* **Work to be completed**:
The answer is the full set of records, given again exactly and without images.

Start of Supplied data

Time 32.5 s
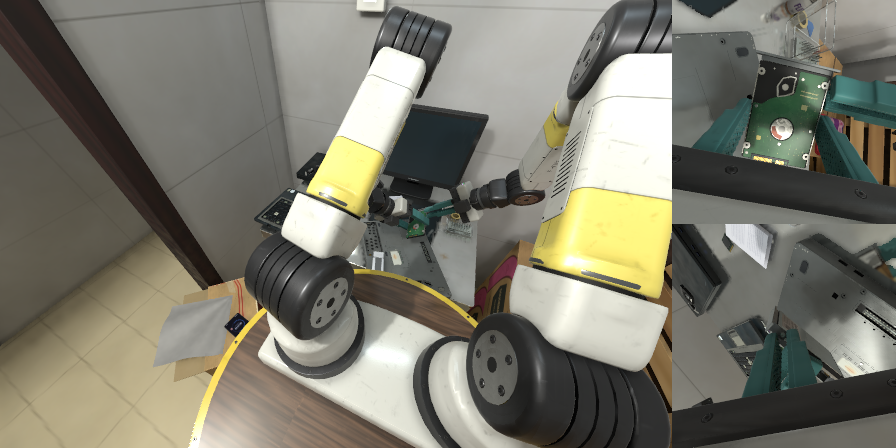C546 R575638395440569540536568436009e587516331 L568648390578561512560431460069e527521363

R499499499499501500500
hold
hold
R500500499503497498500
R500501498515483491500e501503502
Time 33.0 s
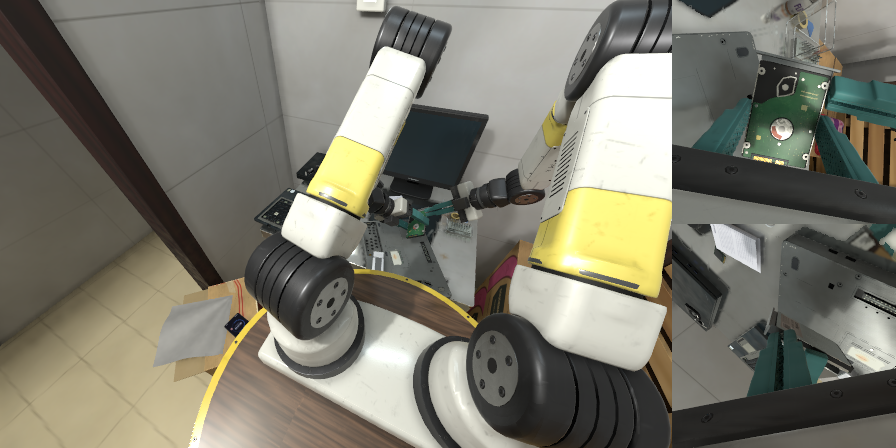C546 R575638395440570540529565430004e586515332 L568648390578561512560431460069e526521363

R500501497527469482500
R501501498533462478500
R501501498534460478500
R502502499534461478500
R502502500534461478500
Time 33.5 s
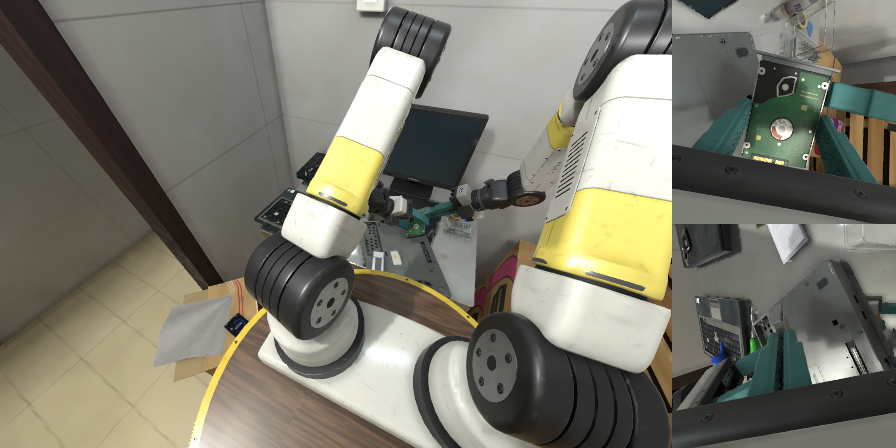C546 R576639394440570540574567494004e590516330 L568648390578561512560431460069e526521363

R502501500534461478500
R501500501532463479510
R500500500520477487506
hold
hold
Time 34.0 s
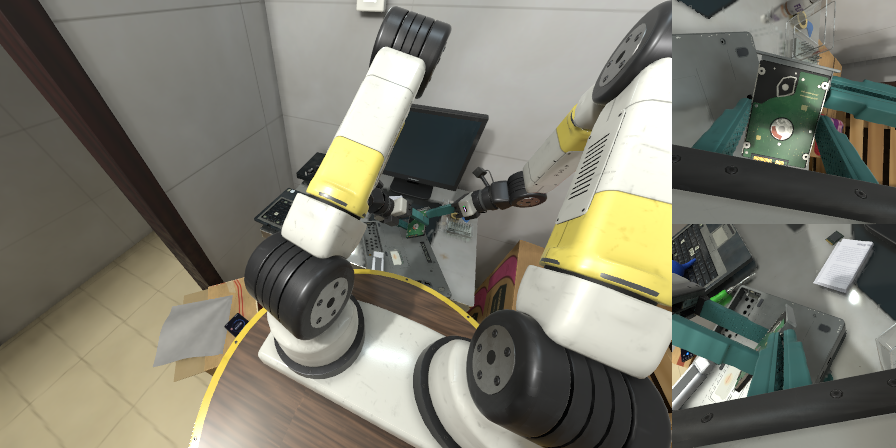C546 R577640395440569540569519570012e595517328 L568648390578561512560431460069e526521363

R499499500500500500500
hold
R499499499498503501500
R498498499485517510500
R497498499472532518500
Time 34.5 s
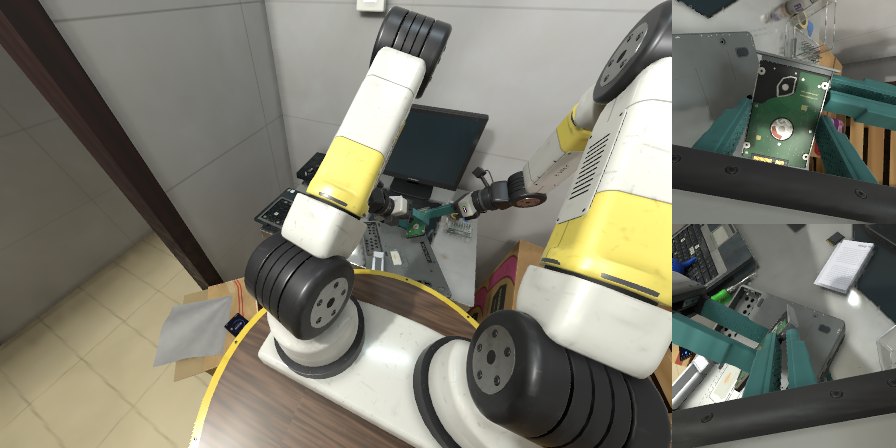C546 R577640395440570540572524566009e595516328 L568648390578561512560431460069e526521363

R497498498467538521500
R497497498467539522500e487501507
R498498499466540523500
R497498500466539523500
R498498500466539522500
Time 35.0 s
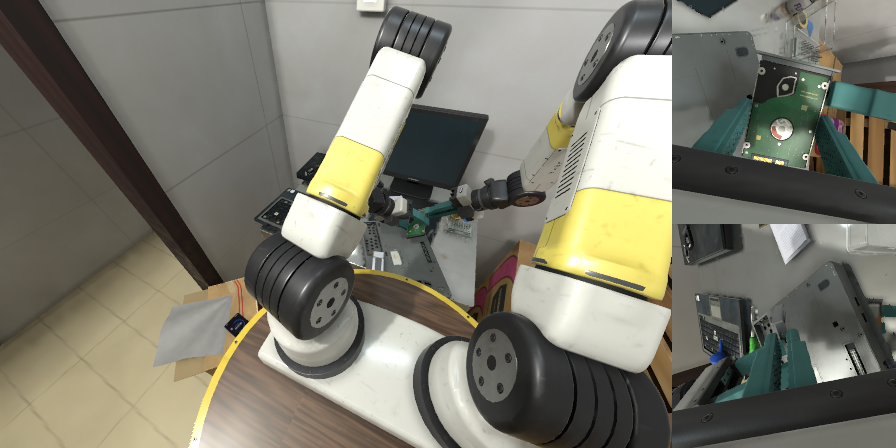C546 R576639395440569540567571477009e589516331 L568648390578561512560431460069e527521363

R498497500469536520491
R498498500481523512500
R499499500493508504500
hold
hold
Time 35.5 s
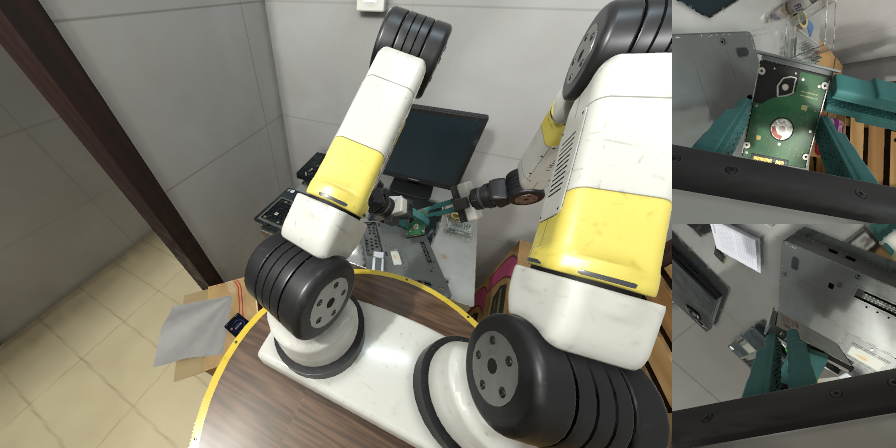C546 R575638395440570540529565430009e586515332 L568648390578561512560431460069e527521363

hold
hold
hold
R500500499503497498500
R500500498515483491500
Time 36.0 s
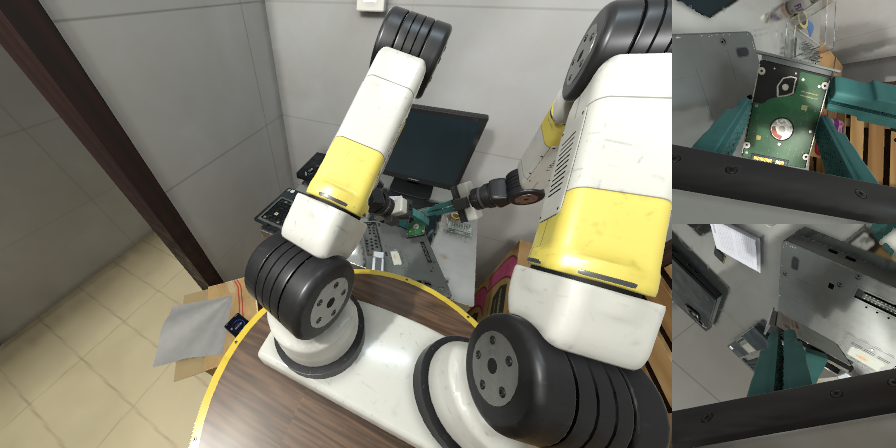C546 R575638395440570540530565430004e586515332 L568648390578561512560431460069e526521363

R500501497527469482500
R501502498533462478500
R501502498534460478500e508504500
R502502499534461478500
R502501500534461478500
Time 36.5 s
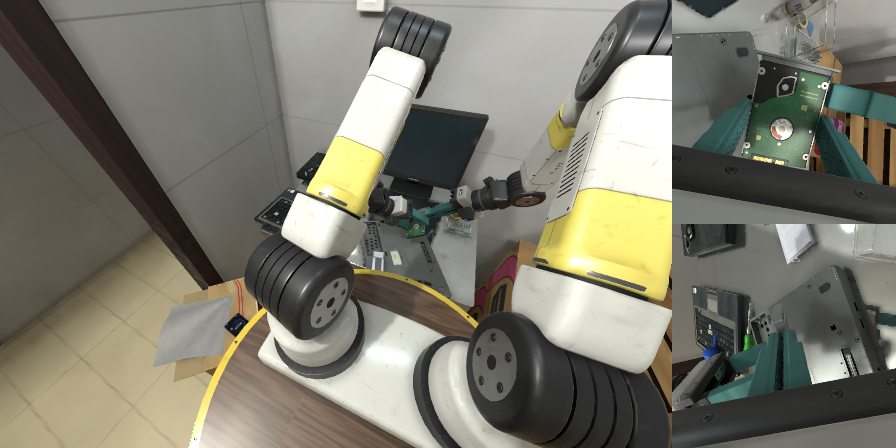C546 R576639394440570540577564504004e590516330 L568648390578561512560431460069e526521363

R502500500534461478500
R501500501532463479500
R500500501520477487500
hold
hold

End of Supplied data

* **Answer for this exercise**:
Time 32.5 s
C546 R575638395440569540536568436009e587516331 L568648390578561512560431460069e527521363

R499499499499501500500
hold
hold
R500500499503497498500
R500501498515483491500e501503502
Time 33.0 s
C546 R575638395440570540529565430004e586515332 L568648390578561512560431460069e526521363

R500501497527469482500
R501501498533462478500
R501501498534460478500
R502502499534461478500
R502502500534461478500
Time 33.5 s
C546 R576639394440570540574567494004e590516330 L568648390578561512560431460069e526521363

R502501500534461478500
R501500501532463479510
R500500500520477487506
hold
hold
Time 34.0 s
C546 R577640395440569540569519570012e595517328 L568648390578561512560431460069e526521363

R499499500500500500500
hold
R499499499498503501500
R498498499485517510500
R497498499472532518500
Time 34.5 s
C546 R577640395440570540572524566009e595516328 L568648390578561512560431460069e526521363

R497498498467538521500
R497497498467539522500e487501507
R498498499466540523500
R497498500466539523500
R498498500466539522500
Time 35.0 s
C546 R576639395440569540567571477009e589516331 L568648390578561512560431460069e527521363

R498497500469536520491
R498498500481523512500
R499499500493508504500
hold
hold
Time 35.5 s
C546 R575638395440570540529565430009e586515332 L568648390578561512560431460069e527521363

hold
hold
hold
R500500499503497498500
R500500498515483491500
Time 36.0 s
C546 R575638395440570540530565430004e586515332 L568648390578561512560431460069e526521363

R500501497527469482500
R501502498533462478500
R501502498534460478500e508504500
R502502499534461478500
R502501500534461478500
Time 36.5 s
C546 R576639394440570540577564504004e590516330 L568648390578561512560431460069e526521363

R502500500534461478500
R501500501532463479500
R500500501520477487500
hold
hold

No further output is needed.